Texture Features of 18 F-Fluorodeoxyglucose Positron Emission Tomography for Predicting Programmed Death-Ligand-1 Levels in Non-Small Cell Lung Cancer

• Published in: Journal of clinical medicine Vol. 13; no. 6
• Main Authors: Norikane, Takashi, Ishimura, Mariko, Mitamura, Katsuya, Yamamoto, Yuka, Arai-Okuda, Hanae, Manabe, Yuri, Murao, Mitsumasa, Morita, Riku, Obata, Takafumi, Tanaka, Kenichi, Murota, Makiko, Kanaji, Nobuhiro, Nishiyama, Yoshihiro
• Format: Journal Article
• Language: English
• Published: Switzerland 12.03.2024
• Subjects: non-small cell lung cancer; texture; programmed death-ligand-1; 18F-fluorodeoxyglucose; positron emission tomography
• ISSN: 2077-0383; 2077-0383

Identifying programmed death-ligand-1 (PD-L1) expression is crucial for optimizing treatment strategies involving immune checkpoint inhibitors. However, the role of intratumoral metabolic heterogeneity specifically derived from F-fluorodeoxyglucose (FDG) positron emission tomography (PET) images in predicting PD-L1 expression in patients with newly diagnosed non-small cell lung cancer (NSCLC) remains unexplored. Here, we investigated the association between FDG PET texture features and PD-L1 expression by retrospectively analyzing the data of patients newly diagnosed with NSCLC who underwent FDG PET/CT scans and PD-L1 immunohistochemical staining before treatment. Patients were categorized based on their tumor proportion scores (TPSs) into negative-, low-, and high-PD-L1 expression groups. We computed the maximum standardized uptake value and 31 texture features for the primary tumor from PET images and compared differences in parameters among the groups. Of the 83 patients, 12, 45, and 26 were assigned to the negative-, low-, and high-PD-L1 expression groups, respectively.

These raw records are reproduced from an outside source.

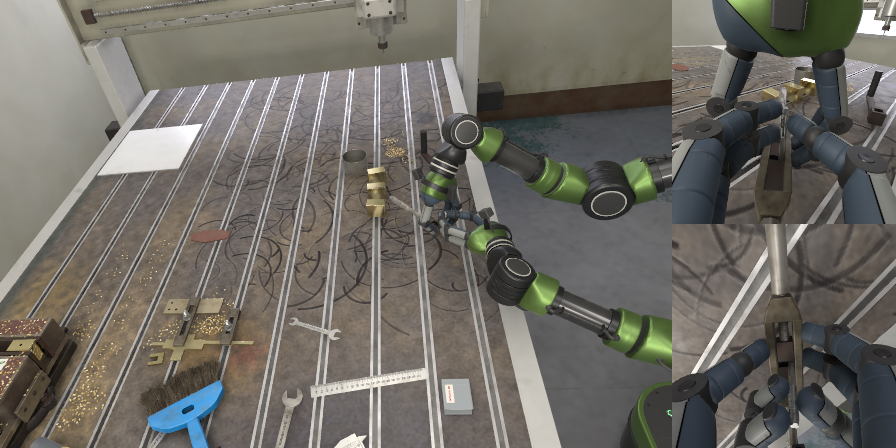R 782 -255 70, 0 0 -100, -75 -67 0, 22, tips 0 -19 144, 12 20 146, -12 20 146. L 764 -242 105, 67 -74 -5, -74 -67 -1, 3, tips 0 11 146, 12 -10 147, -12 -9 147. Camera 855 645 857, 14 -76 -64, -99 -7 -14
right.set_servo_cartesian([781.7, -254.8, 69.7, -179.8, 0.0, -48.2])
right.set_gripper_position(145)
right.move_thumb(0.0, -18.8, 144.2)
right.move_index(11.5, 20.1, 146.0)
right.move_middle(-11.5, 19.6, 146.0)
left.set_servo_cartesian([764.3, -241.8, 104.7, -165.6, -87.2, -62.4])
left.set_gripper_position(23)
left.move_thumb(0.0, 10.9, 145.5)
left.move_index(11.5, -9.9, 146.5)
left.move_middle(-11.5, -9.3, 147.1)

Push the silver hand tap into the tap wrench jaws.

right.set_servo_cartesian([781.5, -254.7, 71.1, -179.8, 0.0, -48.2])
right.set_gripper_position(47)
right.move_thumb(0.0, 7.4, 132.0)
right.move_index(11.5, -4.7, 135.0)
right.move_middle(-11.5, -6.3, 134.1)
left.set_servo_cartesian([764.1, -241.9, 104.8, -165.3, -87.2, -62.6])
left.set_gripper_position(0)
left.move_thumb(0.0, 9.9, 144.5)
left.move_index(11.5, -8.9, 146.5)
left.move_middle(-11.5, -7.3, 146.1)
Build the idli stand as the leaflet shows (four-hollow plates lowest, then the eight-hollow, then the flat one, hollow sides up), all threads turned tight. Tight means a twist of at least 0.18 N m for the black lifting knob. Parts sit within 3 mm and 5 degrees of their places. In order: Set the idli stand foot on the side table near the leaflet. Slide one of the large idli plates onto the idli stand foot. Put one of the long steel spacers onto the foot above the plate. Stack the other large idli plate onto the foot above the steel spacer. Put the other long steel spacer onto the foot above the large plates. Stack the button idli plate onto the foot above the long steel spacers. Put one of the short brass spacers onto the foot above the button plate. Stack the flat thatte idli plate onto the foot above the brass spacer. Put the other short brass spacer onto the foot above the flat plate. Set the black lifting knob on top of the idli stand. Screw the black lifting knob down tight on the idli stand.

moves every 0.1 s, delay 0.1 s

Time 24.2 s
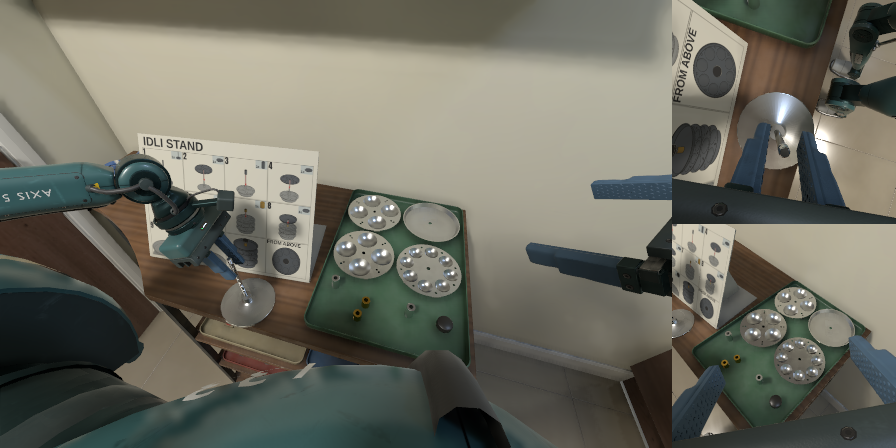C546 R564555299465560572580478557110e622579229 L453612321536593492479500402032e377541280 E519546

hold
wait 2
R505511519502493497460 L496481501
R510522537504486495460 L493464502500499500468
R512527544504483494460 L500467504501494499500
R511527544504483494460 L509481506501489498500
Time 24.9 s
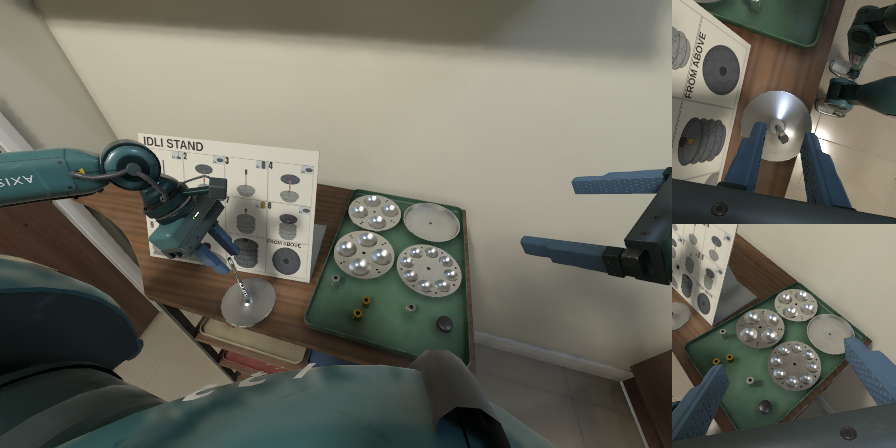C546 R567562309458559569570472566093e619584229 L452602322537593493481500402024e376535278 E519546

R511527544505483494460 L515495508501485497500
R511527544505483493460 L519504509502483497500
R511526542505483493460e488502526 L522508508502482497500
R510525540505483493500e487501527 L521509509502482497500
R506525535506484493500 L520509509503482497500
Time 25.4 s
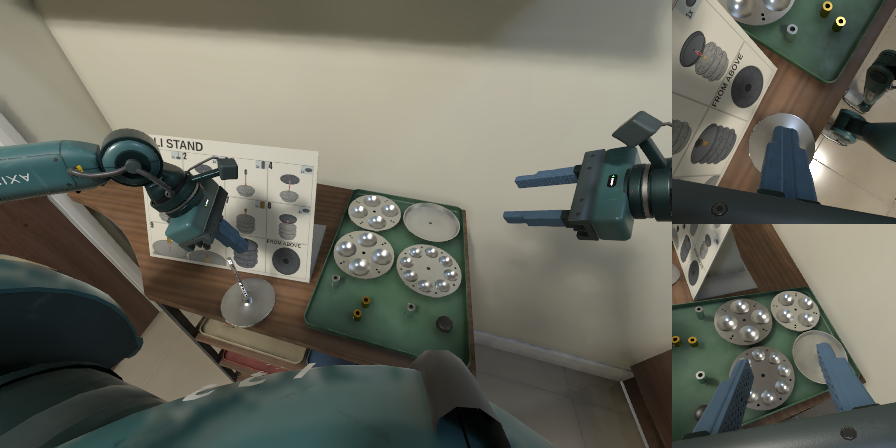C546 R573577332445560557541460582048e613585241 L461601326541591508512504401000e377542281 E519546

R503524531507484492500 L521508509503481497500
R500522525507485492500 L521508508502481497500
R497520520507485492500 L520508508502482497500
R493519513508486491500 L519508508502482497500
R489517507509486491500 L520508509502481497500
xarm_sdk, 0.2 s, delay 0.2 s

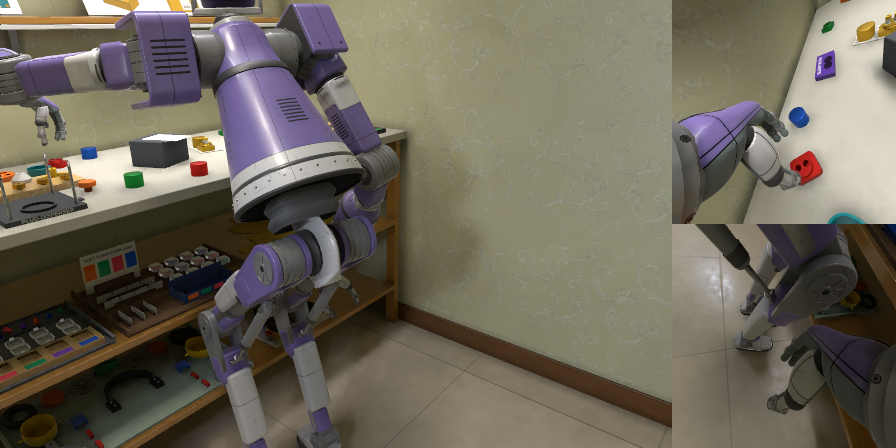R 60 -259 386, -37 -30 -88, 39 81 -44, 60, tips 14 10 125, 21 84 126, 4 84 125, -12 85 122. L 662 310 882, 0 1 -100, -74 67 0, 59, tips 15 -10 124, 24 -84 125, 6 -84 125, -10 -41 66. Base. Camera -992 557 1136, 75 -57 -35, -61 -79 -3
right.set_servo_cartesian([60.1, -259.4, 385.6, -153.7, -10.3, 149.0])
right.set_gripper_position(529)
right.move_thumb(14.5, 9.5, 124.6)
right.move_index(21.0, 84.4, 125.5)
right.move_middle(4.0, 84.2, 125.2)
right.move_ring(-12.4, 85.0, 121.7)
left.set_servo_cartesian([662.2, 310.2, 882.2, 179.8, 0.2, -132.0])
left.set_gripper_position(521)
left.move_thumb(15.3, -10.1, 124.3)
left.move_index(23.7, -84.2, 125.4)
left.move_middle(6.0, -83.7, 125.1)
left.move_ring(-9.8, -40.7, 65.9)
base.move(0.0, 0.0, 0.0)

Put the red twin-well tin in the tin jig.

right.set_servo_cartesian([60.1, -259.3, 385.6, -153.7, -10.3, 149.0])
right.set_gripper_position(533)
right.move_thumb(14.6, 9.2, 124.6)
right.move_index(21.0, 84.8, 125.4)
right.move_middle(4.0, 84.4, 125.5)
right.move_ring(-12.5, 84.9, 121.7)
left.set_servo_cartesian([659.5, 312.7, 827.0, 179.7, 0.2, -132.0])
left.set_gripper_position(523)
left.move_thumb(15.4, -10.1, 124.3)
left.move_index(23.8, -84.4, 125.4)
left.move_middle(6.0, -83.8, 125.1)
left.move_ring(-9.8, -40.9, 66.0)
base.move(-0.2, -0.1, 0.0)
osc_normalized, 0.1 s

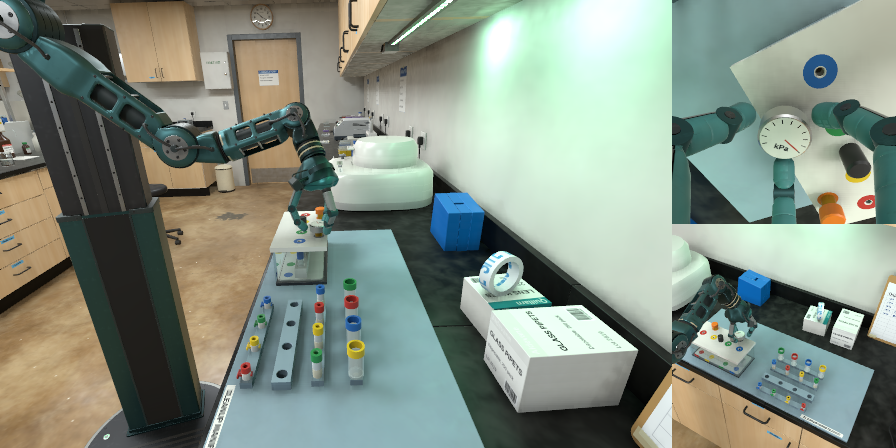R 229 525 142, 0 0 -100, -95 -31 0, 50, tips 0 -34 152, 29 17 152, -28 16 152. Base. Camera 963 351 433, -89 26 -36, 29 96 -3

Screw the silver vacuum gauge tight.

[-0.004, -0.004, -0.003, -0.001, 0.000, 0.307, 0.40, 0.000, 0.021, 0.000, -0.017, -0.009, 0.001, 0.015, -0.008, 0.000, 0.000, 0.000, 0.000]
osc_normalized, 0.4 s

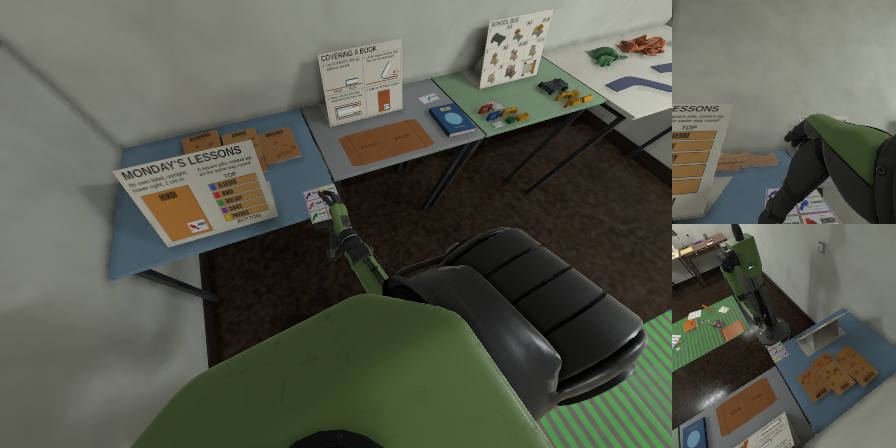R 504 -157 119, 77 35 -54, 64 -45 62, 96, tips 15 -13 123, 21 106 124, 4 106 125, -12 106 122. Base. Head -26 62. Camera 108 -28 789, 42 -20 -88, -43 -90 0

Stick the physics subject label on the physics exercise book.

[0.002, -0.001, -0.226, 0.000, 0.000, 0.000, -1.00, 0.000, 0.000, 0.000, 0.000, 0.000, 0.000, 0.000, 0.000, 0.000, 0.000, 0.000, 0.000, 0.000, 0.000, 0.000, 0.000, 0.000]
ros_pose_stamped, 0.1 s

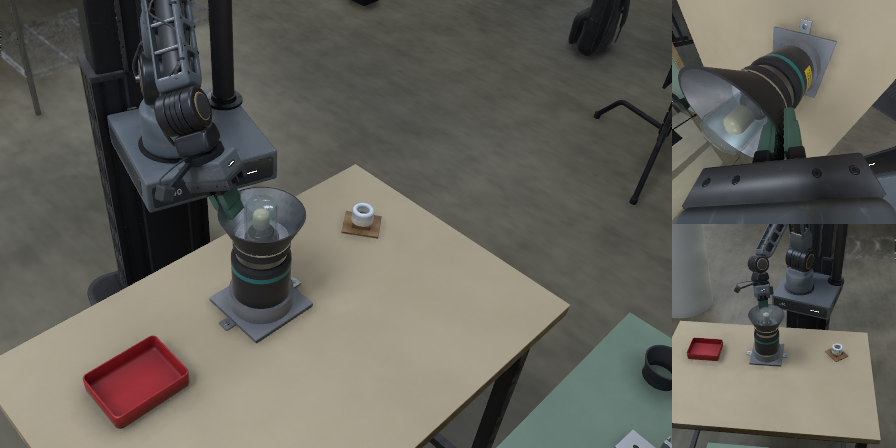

Six specific texture features (low gray-level run emphasis, short-run low gray-level emphasis, long-run high gray-level emphasis, low gray-level zone emphasis, high gray-level zone emphasis, and short-zone low gray-level emphasis) helped distinguish among all possible combinations. Our findings revealed that FDG PET texture features are potential imaging biomarkers for predicting PD-L1 expression in patients newly diagnosed with NSCLC.